What is the range of all the roots of $$|x^2 - 2| = x$$?

A. 4
B. 3
C. 2
D. 1
E. 0

First of all notice that since $$x$$ is equal to an absolute value of some number ($$|x^2 - 2|$$), then $$x$$ cannot be negative.

Next, $$|x^2 - 2| = x$$ means that either $$x^2 - 2 = x$$ or $$-(x^2 - 2) = x$$.

First equation gives $$x = -1$$ or $$x = 2$$. Since $$x$$ cannot be negative, we are left with only $$x = 2$$.

Second equation gives $$x = -2$$ or $$x = 1$$. Again, since $$x$$ cannot be negative, we are left with only $$x = 1$$.

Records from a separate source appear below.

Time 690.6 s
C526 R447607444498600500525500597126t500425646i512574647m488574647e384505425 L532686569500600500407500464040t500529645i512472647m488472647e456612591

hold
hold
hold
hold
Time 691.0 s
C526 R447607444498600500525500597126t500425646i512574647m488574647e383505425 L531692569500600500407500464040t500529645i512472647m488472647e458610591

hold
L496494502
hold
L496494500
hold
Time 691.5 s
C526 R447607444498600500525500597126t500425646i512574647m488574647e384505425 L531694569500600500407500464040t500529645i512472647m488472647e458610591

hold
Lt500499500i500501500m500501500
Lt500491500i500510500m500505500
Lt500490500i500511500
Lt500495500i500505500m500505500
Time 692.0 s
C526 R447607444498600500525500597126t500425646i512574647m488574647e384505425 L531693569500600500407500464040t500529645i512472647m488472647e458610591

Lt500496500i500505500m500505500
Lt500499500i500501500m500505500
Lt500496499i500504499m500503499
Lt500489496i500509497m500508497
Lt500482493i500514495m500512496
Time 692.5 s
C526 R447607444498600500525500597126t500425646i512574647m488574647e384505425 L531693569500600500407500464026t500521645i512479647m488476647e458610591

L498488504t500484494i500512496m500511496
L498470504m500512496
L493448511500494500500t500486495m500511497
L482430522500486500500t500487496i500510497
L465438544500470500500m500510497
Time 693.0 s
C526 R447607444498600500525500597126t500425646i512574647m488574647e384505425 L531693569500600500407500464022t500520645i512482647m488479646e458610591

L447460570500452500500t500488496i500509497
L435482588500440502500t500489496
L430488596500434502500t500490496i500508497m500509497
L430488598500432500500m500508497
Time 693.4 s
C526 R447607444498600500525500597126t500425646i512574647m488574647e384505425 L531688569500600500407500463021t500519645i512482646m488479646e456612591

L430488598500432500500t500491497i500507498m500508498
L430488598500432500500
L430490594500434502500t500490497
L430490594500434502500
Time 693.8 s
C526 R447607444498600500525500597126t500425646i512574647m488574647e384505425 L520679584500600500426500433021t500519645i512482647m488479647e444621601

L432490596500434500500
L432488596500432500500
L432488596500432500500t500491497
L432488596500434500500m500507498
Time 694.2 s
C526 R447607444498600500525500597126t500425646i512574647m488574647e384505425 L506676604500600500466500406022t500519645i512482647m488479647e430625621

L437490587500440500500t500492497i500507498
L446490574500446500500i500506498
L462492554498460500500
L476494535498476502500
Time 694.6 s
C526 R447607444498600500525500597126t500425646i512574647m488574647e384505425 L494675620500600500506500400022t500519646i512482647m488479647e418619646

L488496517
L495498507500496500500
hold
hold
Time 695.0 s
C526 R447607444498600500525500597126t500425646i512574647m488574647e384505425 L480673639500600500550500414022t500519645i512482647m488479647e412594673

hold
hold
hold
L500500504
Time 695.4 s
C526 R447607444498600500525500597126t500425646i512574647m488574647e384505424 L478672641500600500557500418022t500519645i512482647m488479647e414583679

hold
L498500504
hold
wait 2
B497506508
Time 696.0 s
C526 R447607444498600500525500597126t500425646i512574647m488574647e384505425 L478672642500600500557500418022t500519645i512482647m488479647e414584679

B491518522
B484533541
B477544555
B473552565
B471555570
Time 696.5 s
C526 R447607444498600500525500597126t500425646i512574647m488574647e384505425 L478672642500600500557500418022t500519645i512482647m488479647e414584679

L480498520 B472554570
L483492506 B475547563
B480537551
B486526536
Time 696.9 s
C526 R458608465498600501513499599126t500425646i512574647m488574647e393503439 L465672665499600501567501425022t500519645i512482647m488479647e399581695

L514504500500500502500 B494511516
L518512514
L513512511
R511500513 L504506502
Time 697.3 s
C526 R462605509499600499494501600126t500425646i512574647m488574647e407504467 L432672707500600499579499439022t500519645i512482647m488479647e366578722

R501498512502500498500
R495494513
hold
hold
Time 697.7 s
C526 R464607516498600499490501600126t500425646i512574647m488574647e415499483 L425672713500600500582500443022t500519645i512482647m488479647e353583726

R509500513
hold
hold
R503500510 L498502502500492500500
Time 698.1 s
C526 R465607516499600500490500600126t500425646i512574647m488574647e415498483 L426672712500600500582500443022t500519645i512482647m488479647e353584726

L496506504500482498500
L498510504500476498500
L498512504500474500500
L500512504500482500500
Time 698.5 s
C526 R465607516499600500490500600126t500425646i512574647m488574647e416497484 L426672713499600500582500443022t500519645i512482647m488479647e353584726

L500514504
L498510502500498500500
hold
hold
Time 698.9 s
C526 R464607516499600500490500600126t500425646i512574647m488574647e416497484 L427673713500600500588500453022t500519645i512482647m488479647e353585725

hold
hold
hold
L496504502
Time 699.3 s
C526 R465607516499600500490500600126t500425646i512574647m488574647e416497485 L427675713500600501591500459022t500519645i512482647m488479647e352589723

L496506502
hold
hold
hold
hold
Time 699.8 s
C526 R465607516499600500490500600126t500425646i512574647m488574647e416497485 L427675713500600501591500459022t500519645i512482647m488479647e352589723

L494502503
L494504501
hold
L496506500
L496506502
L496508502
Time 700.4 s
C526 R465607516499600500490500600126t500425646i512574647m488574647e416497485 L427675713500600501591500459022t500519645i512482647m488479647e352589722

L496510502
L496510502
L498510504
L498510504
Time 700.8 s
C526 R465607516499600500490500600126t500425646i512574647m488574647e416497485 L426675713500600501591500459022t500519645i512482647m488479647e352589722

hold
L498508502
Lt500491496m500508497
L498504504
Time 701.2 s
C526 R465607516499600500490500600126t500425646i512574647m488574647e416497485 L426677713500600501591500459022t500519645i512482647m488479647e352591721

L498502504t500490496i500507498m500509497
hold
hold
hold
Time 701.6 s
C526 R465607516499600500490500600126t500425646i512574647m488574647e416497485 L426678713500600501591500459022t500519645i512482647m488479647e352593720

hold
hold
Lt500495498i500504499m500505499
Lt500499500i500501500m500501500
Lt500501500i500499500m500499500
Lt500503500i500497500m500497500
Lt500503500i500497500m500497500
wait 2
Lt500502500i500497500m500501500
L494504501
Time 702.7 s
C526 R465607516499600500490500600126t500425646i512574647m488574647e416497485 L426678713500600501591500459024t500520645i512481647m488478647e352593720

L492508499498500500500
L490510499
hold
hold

The range = {largest} - {smallest} = 2 - 1 = 1.

Hi,
Could you kindly explain the below in red:
First of all notice that since x is equal to an absolute value of some number (|x 2 −2| ), then x cannot be negative.

Next, |x 2 −2|=x means that either x 2 −2=x or −(x 2 −2)=x .

First equation gives x=−1 or x=2 x^2 - 2 = x => x^2 - x = 2 => x(x-1) = 2 => x = 2 or x-1 = 2 (x=3) . Since x cannot be negative, we are left with only x=2 (should be 3) .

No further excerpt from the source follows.